Elizabeth Mathiesen, senior strategist at SEB Markets Research makes the warning in the bank’s latest green bond newsletter.

She says that to meet the timetable for zero net emissions by 2050, it will require political interventions.

Her analysis suggests that the transition to an emission-free energy system remains on a trajectory resembling that of earlier technological revolutions with falling prices and rapid volume increases reinforcing each other.

This suggests that by the first half of the 2040s, renewable energy will supply 50% of all the energy we use. 

However, she adds: “From a climate crisis perspective we need to be at zero net emissions by 2050, so even this optimistic scenario will ultimately be too slow.”

Mathiesen is also concerned about short-term warning signals as investment in new renewable energy production has been falling in the 2018 and 2019.

“That is an indication that the cost advantage of renewables still isn’t large enough for market forces to attract the necessary investment on their own, which means we will need political support to mobilise capital for investment that could also drive prices down faster.”

According to Bloomberg New Energy Research (BNEF), China’s investment in renewable energy fell 39% to $28.8 billion in H1, taking global investment down by 14% to $117.6 billion.

China installed only 11.4GW of new solar capacity, implying a sharp slowdown form full-year 2018 installation of 44.1 GW. According to BNEF, this is due to a change in policy from fixed subsidies to an auction-based system, and investment is likely to pick up again as the new system is phased in. However, it was not just China’s investment that declined. In the U.S. and Europe, investment volumes fell 6% and 4%, respectively, in the first half of 2019.

However, SEB believes the EU’s new taxonomy framework is a step in the right direction.

“The aim is to expand the supply of sustainable financing by expanding the range of investments that are identified as transition drivers and also directing the capital towards the parts of the economy where emissions currently are high. This is the starting point for a significant expansion in both supply of and demand for sustainable financing.”

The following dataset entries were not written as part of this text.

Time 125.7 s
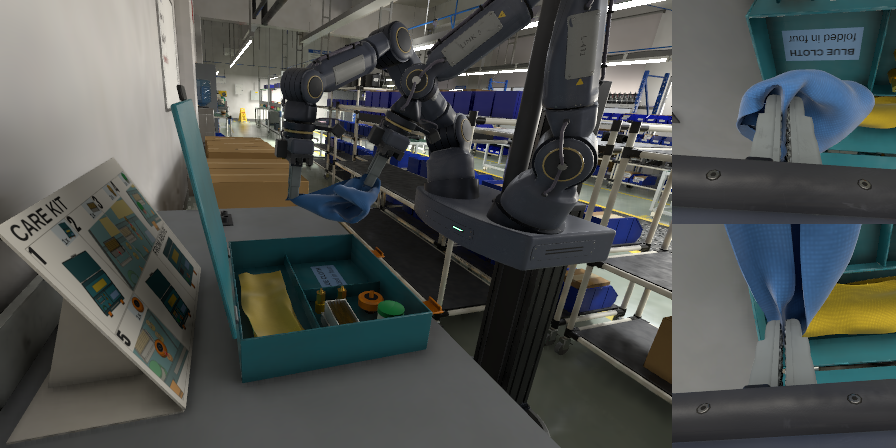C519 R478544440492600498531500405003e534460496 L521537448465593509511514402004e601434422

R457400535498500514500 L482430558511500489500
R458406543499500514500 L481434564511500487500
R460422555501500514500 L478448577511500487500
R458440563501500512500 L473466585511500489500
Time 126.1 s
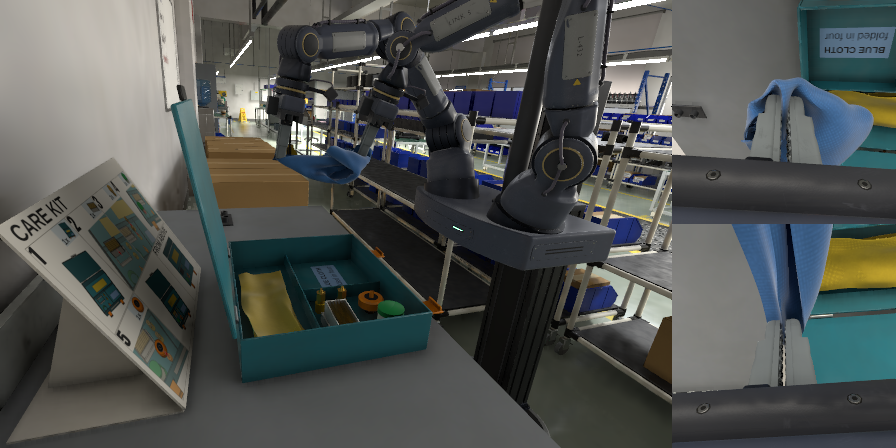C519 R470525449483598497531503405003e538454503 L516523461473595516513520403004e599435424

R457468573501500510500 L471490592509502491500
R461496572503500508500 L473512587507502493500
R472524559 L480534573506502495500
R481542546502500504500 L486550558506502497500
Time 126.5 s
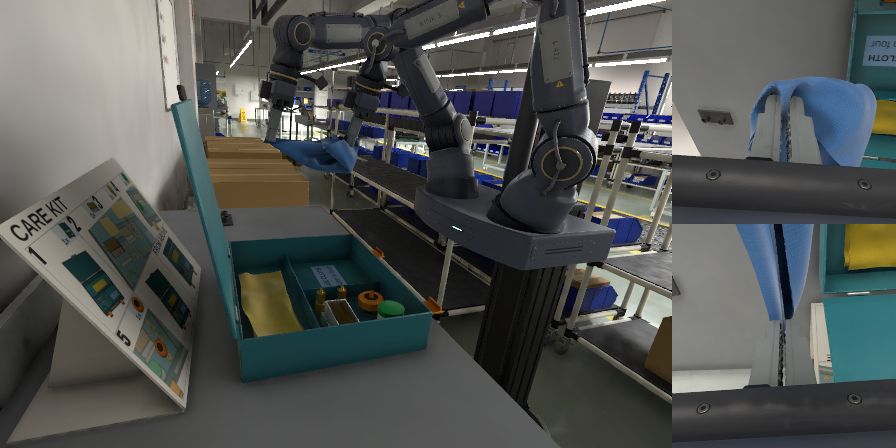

Over the coming years, the analysis says this is likely to increase the pace of the transition process, but the move to include more shades of green also raises some challenges for investors.      

“From a structural perspective, the energy transition story continues to look strong. The diffusion of renewable energy and the complementary technologies around it follow the same S-curve pattern and show the same learning curve characteristics as earlier technology revolutions.”

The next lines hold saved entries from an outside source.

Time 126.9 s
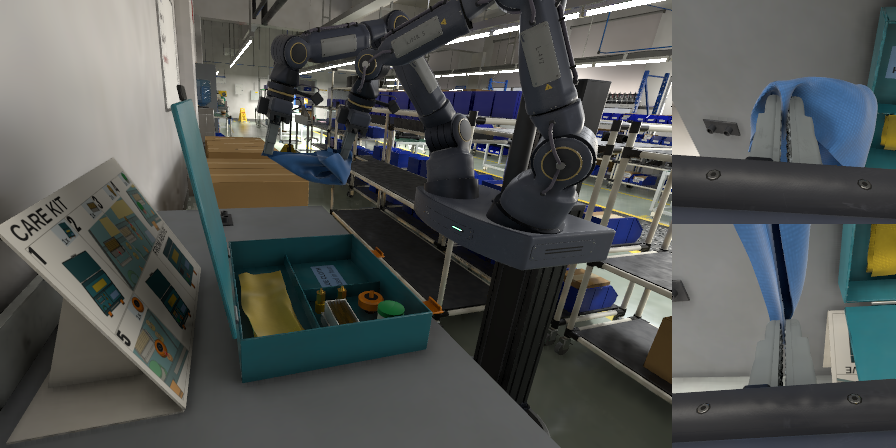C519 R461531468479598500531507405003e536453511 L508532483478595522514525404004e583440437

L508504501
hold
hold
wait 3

“After rapid gains over the past decade, the renewable share of total primary energy consumption is now close to 5%, a level similar to nuclear power’s share in the early 1980s. In electricity generation alone, renewables have reached close to 30%.  In Europe, USA and China renewable share of total energy consumption is now 4-9%, roughly comparable to where nuclear peaked. Meanwhile, prices continue to decline for both wind and solar power, suggesting the structural drivers are intact.”

There is short term positive news in the Green bond market.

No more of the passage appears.